As Social Marketing Director at Billian, Jennifer Dennard is responsible for the continuing development and implementation of the company's social media strategies for Billian's HealthDATA and Porter Research. She is a regular contributor to a number of healthcare blogs and currently manages social marketing channels for the Health IT Leadership Summit and Technology Association of Georgia’s Health Society. You can find her on Twitter @JennDennard.

8 Comments

  • Ahhh- but John, you’ve never compared EHR/MU to Death! The current Federal Government involvement in HIT is to providers more like the 5 steps of death and dying:

    1) Denial and isolation: “This is not happening to me.”
    2) Anger: “How dare Obama do this to me! What a jerk!”
    3) Bargaining: “Please Obama- just let me continue to survive under Medicare.”
    4) Depression: “I can’t bear to face going through this, I’m meaningfully depressed.”
    5) Acceptance: “I’m ready to empty my pockets, go into debt, and possibly buy an expensive EHR or just retire… I don’t know. All I know is that I don’t want to struggle anymore.”

    I, for example, am perpetually stuck in step 2. I continue to buck the system whenever I can. I’ve actually quit doing hematology/oncology and streamlined my [now] internal medicine practice to survive in these tumulous waters. Result: as more than 60% of the offices next to Virginia Hospital Center [my admitting hospital] have closed and been bought out by the hospital, I’m part of the less-than-40% that have survived. My income for 2011 will most likely show a doubling of my personal gross income.

    As I’ve become a “nonpar” Medicare provider, I initially lost many Medicare patients, but I’ve gained what I want now- cash paying and younger PPO/HMO patients to fill in the empty slots. Many Medicare patients now have come back too, because I give them attention and the best care that I can offer. They pay me up-front using the “nonpar” Medicare contractual scale. THEY end up paying the current (s.a. eRx) and future penalties that Medicare will shell out, which is what always happens when big government taxes businesses- the clients end up paying the bill.

    Some go through to step 5, buy an EHR, then either deinstall their systems, become hospitalists (or go to another endeavor), or retire. I plan on NOT going through these routes, at least for the next 10 years.

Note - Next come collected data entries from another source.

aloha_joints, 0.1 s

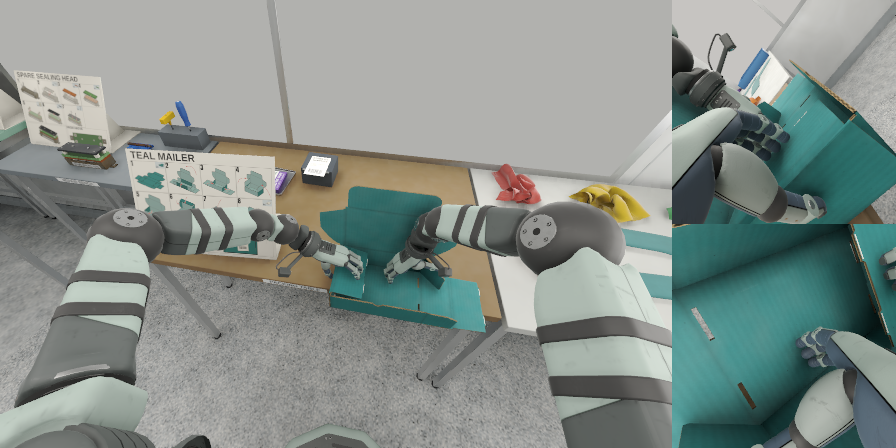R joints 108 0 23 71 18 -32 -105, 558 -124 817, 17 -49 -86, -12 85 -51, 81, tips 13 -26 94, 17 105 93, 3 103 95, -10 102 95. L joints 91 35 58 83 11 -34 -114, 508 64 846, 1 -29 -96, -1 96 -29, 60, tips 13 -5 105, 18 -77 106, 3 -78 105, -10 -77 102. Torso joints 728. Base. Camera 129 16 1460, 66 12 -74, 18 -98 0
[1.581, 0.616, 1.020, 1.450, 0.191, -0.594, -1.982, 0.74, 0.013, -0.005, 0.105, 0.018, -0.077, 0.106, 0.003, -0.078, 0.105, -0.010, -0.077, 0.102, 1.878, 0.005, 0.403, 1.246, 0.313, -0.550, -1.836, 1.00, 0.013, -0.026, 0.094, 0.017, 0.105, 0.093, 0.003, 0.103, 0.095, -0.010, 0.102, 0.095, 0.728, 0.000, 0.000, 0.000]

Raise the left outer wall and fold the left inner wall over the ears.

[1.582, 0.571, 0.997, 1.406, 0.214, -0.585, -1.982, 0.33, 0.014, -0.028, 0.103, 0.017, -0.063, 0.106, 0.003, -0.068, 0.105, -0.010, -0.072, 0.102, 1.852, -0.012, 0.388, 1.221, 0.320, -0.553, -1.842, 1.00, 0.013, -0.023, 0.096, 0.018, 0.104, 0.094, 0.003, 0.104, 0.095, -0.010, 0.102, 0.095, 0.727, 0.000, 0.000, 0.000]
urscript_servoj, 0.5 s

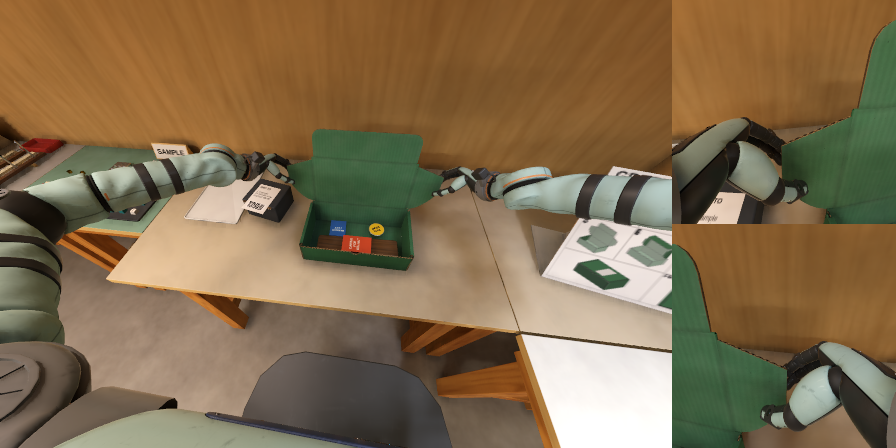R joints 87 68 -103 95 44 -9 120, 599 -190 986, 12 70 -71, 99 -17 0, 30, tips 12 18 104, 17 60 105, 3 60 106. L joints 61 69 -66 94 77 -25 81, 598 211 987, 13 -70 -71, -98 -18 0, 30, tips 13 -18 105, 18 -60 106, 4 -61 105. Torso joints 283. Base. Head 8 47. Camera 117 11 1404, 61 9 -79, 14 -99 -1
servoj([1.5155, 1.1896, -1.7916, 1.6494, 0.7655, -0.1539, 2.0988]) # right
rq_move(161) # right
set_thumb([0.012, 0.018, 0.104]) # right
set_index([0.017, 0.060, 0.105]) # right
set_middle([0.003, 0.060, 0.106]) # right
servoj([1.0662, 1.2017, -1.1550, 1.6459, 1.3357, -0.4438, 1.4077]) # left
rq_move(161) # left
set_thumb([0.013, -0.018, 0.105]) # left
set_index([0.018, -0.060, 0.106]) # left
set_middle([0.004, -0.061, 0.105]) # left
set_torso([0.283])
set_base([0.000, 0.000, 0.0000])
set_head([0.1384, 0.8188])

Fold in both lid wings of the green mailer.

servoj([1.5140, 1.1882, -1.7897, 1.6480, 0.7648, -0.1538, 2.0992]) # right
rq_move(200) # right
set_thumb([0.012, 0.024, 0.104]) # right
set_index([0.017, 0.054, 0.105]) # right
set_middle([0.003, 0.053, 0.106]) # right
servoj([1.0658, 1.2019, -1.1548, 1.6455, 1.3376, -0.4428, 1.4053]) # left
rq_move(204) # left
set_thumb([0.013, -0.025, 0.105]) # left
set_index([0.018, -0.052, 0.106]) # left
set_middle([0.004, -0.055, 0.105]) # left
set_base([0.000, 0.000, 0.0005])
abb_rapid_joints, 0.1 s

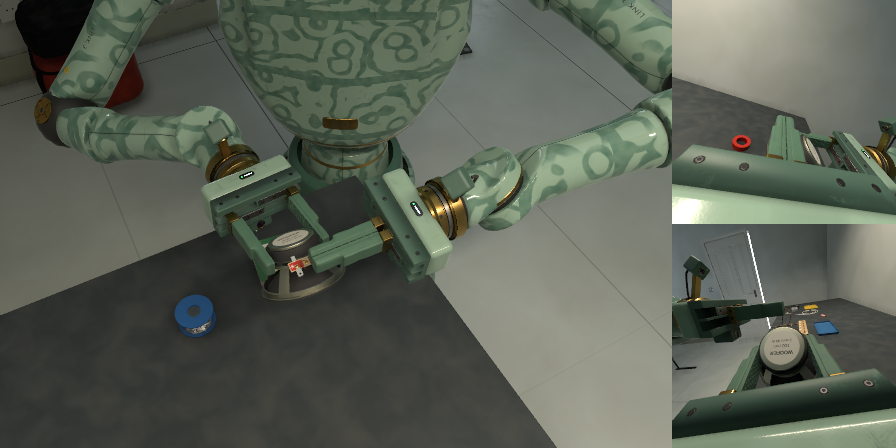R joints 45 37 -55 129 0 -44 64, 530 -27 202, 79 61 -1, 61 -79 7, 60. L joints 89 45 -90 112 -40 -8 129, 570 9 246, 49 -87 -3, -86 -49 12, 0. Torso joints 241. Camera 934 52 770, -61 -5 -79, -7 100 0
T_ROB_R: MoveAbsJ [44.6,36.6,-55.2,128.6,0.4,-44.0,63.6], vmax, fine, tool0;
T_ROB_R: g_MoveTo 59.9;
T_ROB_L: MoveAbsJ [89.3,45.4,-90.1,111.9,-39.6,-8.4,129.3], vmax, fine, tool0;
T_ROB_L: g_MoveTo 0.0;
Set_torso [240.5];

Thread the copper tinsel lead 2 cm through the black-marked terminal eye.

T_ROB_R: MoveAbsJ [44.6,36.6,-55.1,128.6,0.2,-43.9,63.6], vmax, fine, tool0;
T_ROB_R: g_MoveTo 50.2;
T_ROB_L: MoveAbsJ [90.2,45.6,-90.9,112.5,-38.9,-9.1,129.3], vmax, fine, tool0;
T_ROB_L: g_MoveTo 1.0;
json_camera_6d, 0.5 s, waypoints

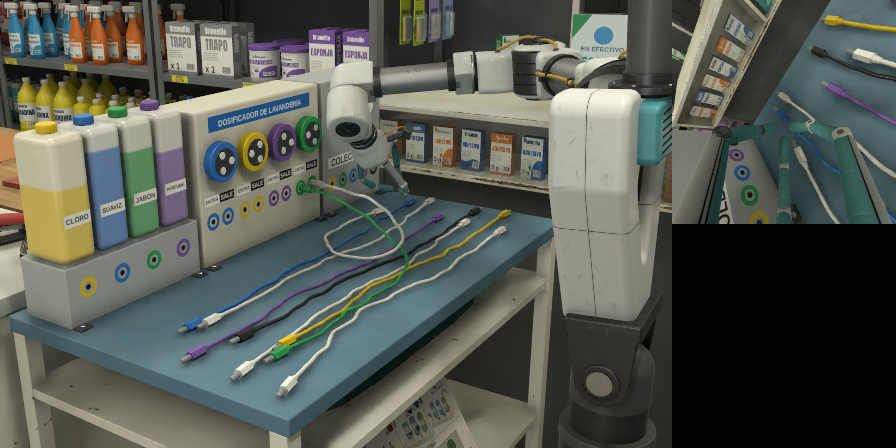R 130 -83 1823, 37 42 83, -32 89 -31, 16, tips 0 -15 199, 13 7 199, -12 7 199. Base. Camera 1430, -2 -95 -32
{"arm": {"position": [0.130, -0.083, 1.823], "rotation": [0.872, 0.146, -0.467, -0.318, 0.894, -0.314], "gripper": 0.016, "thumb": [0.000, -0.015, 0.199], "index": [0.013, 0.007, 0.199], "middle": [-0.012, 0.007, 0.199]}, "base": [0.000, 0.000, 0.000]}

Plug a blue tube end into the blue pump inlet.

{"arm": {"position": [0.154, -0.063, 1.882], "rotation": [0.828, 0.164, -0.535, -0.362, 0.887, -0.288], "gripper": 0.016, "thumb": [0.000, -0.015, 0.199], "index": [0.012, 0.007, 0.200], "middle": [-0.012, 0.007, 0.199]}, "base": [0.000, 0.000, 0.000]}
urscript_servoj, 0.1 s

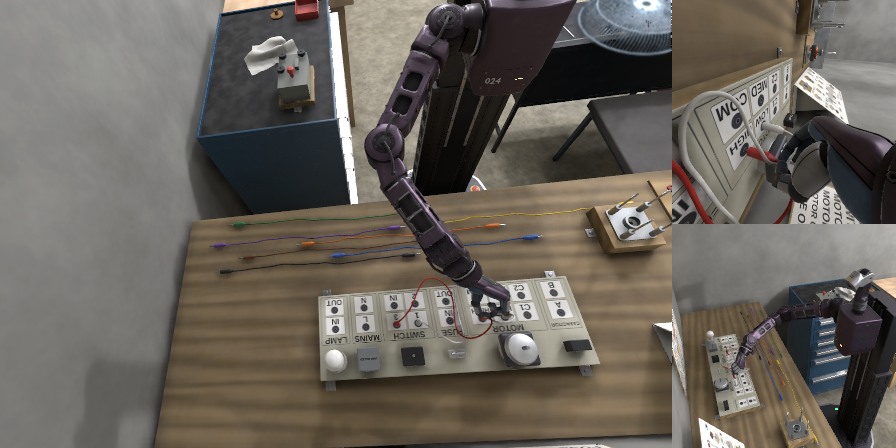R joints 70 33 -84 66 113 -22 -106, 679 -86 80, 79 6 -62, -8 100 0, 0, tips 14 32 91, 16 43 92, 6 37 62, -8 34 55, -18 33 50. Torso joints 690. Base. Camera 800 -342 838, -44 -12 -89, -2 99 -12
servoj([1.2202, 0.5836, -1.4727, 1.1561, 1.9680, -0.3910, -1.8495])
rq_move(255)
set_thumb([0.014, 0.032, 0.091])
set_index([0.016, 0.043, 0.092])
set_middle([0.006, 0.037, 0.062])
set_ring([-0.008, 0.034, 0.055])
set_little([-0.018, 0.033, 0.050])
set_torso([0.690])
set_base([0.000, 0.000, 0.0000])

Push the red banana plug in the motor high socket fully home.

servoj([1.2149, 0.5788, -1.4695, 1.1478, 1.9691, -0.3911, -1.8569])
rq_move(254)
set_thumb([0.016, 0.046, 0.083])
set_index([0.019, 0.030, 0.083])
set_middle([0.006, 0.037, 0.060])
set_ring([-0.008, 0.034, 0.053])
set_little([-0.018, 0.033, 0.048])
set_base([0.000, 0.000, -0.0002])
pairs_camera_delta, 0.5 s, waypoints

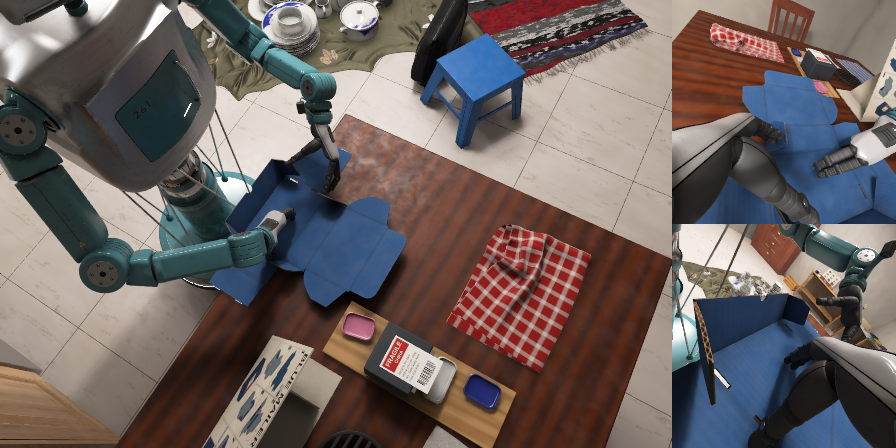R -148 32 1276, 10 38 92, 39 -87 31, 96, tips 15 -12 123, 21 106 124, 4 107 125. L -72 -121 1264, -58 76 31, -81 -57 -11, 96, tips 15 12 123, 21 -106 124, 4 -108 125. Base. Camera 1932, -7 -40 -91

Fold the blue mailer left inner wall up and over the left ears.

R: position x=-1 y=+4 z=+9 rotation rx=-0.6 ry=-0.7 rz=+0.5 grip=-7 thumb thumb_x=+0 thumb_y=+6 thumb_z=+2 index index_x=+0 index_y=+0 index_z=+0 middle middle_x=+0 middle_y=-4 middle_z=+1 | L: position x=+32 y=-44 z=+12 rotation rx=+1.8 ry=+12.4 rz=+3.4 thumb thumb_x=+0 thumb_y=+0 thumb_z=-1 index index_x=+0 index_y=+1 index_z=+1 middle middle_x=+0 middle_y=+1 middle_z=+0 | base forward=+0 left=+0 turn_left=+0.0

    What needs to occur is that the Federal Government has out of HIT. Until that happens, we will never achieve a true “meaningful use” of EHR systems. Yes, doctors will get into inexpensive EMRs (like I have), but they will never buy into something that they cannot afford in both time and money. If EHR/MU continues, you’ll see Medicare suffer as doctors opt out or become “nonpar” making it difficult for the elderly to get the care that they need.

  • Dr. Borges, thank you so much for that thoughtful comment. I am very interested in learning more about the path you’ve chosen in the face of constant pressure from all sides.

  • Thoughtful comments as always, John. I’d be interested in hearing more from you and others about the roleof specialty EHR’s that focus on cardiology or radiology.

  • Gregory,
    Jennifer Dennard wrote the post, but she always has thoughtful comments as well. The redesign of my websites is almost complete and in the redesign we highlight the author of the article much better.

    Personally, I’m a big fan of specialty EHR. From my anecdotal experience the satisfaction rate among specialty EHR is higher than the one size fits all EHR. I just wonder how many will survive with the trend of hospitals acquiring practices.